È stato ricordato il tentativo nel 1996 di un governo Maccanico sulle riforme, fatto fallire proprio da Fini che appena superato un contrasto ne creava subito un altro, al punto che Maccanico fu costretto a rinunciare all’incarico. Soprattutto, è stato messo a fuoco il comportamento di Fini negli ultimi due anni, che, stando al racconto di La Boccetta, ex An, avrebbe siglato un accordo di massima con Casini e Rutelli in base al quale alla prima occasione favorevole avrebbe preso le distanze da Berlusconi con un gruppo di parlamentari a lui favorevoli costringendo il capo del governo al logoramento e successivamente alle dimissioni e nel frattempo rinsaldando il patto con Casini e Rutelli per creare un grande centro.
Vera o falsa che si la testimonianza di La Boccetta, questo tentativo è fallito dopo la vittoria alle regionali di fine marzo.
In conclusione, il premier è sempre forte, può contare sui prossimi tre anni di legislatura per “fare le riforme come un treno”, ha la possibilità di tenere a freno la minoranza e di guardare con fiducia alle cose da fare, ammesso che ci riesca.
Il Pd, come detto, si apre alla maggioranza sotto condizione, ma quei problemi che abbiamo descritto nella maggioranza, esistono anche nel partito di Bersani, dove c’è chi come D’Alema vuol fare di Fini un “interlocutore” e chi, invece, dice che Fini è uomo di destra (da lui stesso, tra l’altro, ammesso apertamente) e che il Pd deve fare politica, non tattica nella speranza di creare fratture negli avversari senza avere ben chiaro cosa fare nel futuro. I dissidi nel Pd, infatti, sono estesi e incrostati, al punto che Bersani, in un’intervista a YouDem, ha esclamato: “Mi sono scocciato (…) non è picconando il centrosinistra che si risolvono i problemi: è una vergogna l’attitudine autodistruttiva”.

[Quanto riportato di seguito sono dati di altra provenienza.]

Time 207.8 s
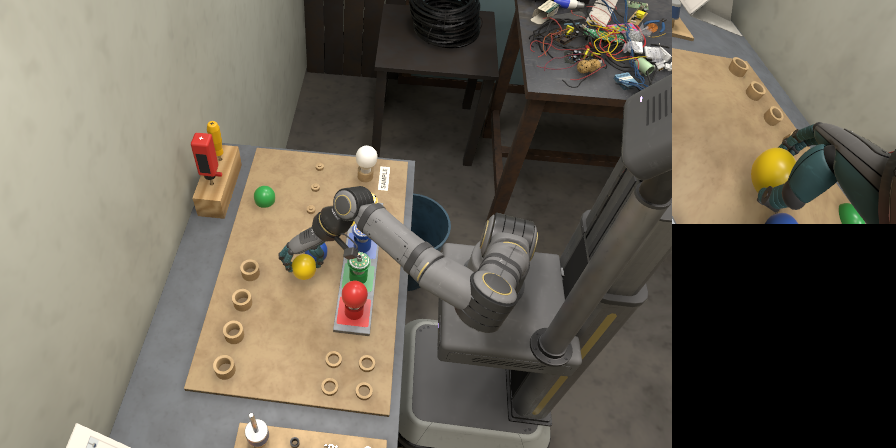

Nel Pd c’è stato un tentativo (Andrea Orlando) di dire alla maggioranza “queste sono le nostre proposte sui vari temi, confrontiamoci”, ma poi lo stesso Orlando è stato subissato di critiche per averlo fatto. Insomma, nel Pd ci sono correnti che paralizzano la vita del partito e non sembrano riconoscere la guida di Bersani. C’è unità solo sull’antiberlusconismo. Vecchia storia.

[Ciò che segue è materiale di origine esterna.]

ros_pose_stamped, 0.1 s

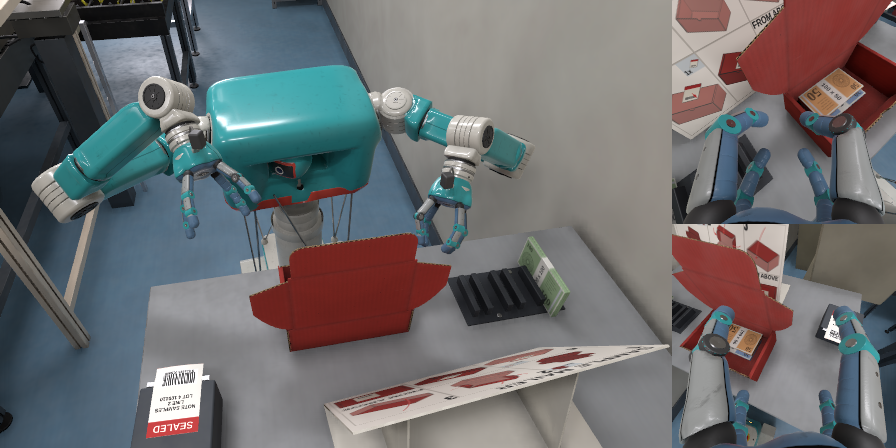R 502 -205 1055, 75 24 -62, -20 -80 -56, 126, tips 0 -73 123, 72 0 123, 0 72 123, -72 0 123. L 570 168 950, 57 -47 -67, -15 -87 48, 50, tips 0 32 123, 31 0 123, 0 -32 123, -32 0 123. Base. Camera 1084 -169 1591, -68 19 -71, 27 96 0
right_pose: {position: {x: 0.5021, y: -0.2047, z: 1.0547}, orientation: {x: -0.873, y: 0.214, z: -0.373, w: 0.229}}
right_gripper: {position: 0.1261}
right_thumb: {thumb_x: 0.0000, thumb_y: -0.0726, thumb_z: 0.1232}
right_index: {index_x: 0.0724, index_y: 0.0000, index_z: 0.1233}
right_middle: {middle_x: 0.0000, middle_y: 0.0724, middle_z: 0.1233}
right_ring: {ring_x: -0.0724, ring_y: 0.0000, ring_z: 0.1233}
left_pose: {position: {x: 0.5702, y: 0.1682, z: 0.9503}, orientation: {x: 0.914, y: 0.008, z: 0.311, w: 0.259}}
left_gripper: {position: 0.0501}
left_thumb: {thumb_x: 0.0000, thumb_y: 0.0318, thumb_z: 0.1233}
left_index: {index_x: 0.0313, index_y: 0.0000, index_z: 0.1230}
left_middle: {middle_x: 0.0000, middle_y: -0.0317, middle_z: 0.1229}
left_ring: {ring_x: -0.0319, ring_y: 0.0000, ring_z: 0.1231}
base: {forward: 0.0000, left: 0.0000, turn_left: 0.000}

I pericoli alle riforme nascono nell’uno come nell’altro schieramento proprio dalla capacità di paralisi delle minoranze, con gli estremisti (la sinistra radicale e l’Idv) a cui sta bene questa situazione perché potrebbe logorare il governo ed erodere elettoralmente il Pd stesso (ultimo abbandono quello dalla Sbarbati).
Nel frattempo, nella maggioranza è scoppiato il caso Scajola, accusato di aver acquistato un appartamento con vista Colosseo con buona parte dei soldi riconducibili al costruttore Diego Anemone che con Angelo Balducci è in carcere per corruzione. Il ministro, in un’intervista apparsa sui giornali ha detto la sua verità, e cioè che l’appartamento l’ha comprato quando è andato ad abitare a Roma e l’ha pagato con un mutuo bancario ancora in corso, che la somma pattuita con le venditrici era di 610 mila euro e che del resto non sa nulla.
Per ora le dimissioni del ministro sono state rifiutate: nella maggioranza, come anche in buona parte dell’opposizione, si è molto cauti, memori della vicenda di Ottaviano Del Turco, arrestato nel 2008 in base a “prove schiaccianti” che poi si sono rivelate solo fumo e nulla più.